Remote Data Sources
Potato supports loading annotation data from various remote sources beyond local files, including URLs, cloud storage services, databases, and more.
Overview
The data sources system extends Potato's data loading capabilities with:
- Multiple source types: URLs, Google Drive, Dropbox, S3, Hugging Face, Google Sheets, SQL databases
- Partial loading: Load data in chunks for large datasets
- Incremental loading: Auto-load more data as annotation progresses
- Caching: Cache remote files locally to avoid repeated downloads
- Secure credentials: Environment variable substitution for secrets
Configuration
Basic Structure
Add data_sources to your config.yaml to use extended data loading:
# New: data_sources (alternative to data_files)
data_sources:
- type: file
path: "data/annotations.jsonl"
- type: url
url: "https://example.com/data.jsonl"
Source Types
Local File
Load from a local file (same as data_files but in the new format):
data_sources:
- type: file
path: "data/annotations.jsonl" # Relative to task_dir
HTTP/HTTPS URL
Load from a remote URL:
data_sources:
- type: url
url: "https://example.com/data.jsonl"
# Optional: custom headers for authentication
headers:
Authorization: "Bearer ${API_TOKEN}" # Uses env var
# Optional: security settings
max_size_mb: 100 # Max file size (default: 100)
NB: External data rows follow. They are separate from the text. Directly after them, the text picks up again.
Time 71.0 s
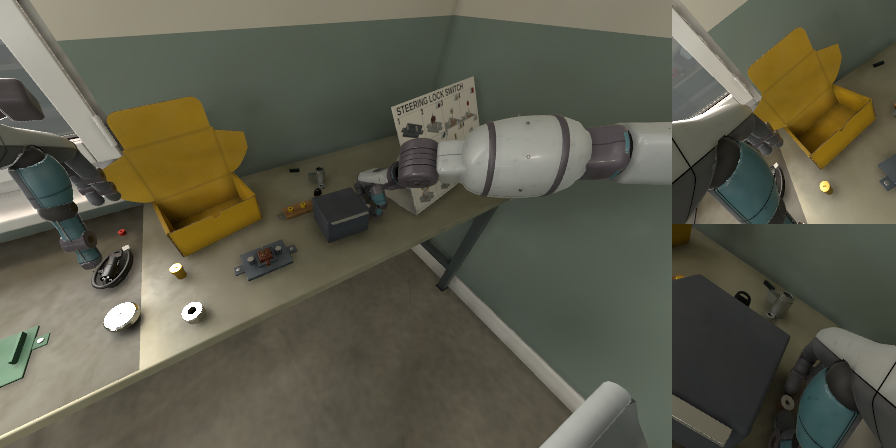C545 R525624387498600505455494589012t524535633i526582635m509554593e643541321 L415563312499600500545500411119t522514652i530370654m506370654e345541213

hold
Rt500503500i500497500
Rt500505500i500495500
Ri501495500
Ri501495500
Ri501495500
timeout_seconds: 30 # Request timeout (default: 30)
block_private_ips: true # SSRF protection (default: true)
Google Drive
Load from Google Drive (public or authenticated):
# Public shared file
data_sources:
- type: google_drive
url: "https://drive.google.com/file/d/xxx/view?usp=sharing"
# Private file with service account
data_sources:
- type: google_drive
file_id: "xxx"
credentials_file: "credentials/gdrive_service_account.json"
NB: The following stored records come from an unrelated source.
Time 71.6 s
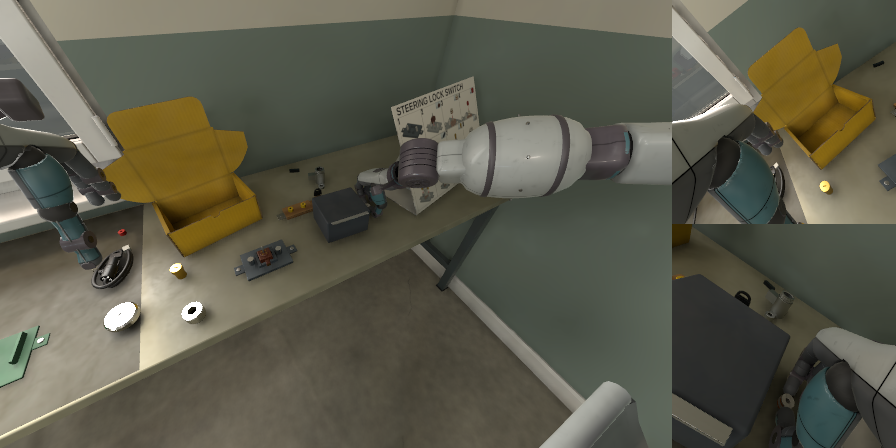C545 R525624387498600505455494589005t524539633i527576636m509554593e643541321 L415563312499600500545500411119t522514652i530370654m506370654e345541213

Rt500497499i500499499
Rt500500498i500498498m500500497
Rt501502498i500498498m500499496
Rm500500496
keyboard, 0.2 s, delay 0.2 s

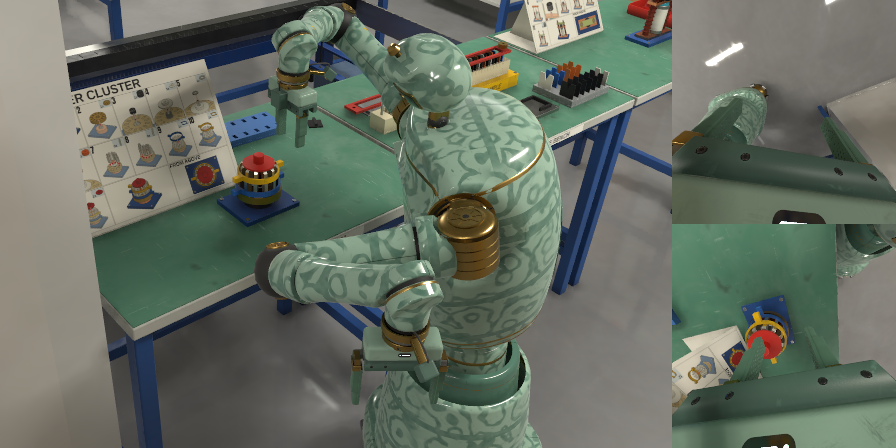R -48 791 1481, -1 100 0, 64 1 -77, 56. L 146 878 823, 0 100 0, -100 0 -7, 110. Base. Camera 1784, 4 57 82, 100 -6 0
Dependencies: pip install google-api-python-client google-auth
Dropbox
Load from Dropbox:
# Public shared file
data_sources:
- type: dropbox
url: "https://www.dropbox.com/s/xxx/file.jsonl?dl=0"
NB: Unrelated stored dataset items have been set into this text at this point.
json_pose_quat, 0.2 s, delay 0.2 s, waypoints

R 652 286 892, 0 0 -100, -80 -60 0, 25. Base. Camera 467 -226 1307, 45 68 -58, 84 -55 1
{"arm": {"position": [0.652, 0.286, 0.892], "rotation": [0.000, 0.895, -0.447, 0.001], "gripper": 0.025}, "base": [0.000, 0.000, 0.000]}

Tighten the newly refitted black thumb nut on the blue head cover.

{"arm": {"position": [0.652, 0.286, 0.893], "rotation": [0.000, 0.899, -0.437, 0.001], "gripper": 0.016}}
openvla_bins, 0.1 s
# Private file with access token
data_sources:
- type: dropbox
path: "/data/annotations.jsonl"
access_token: "${DROPBOX_TOKEN}"
Dependencies: pip install dropbox
Amazon S3
Load from S3 or S3-compatible storage:
data_sources:
- type: s3
bucket: "my-annotation-data"
key: "datasets/items.jsonl"
region: "us-east-1" # Optional, default: us-east-1
# Optional: explicit credentials (prefer env vars or AWS credentials file)
access_key_id: "${AWS_ACCESS_KEY_ID}"
secret_access_key: "${AWS_SECRET_ACCESS_KEY}"
# Optional: for S3-compatible storage (MinIO, etc.)
endpoint_url: "https://minio.example.com"
Dependencies: pip install boto3
Hugging Face Datasets
Load from Hugging Face Hub:
data_sources:
- type: huggingface
dataset: "squad" # Dataset name on Hub
split: "train" # train/validation/test
subset: null # Optional: dataset subset/config
token: "${HF_TOKEN}" # Optional: for private datasets
# Field mapping
id_field: "id" # Field to use as item ID
text_field: "context" # Field to use as text
Dependencies: pip install datasets
Google Sheets
Load from Google Sheets:
data_sources:
- type: google_sheets
spreadsheet_id: "1BxiMVs0XRA5nFMdKvBdBZjgmUUqptlbs74OgvE2upms"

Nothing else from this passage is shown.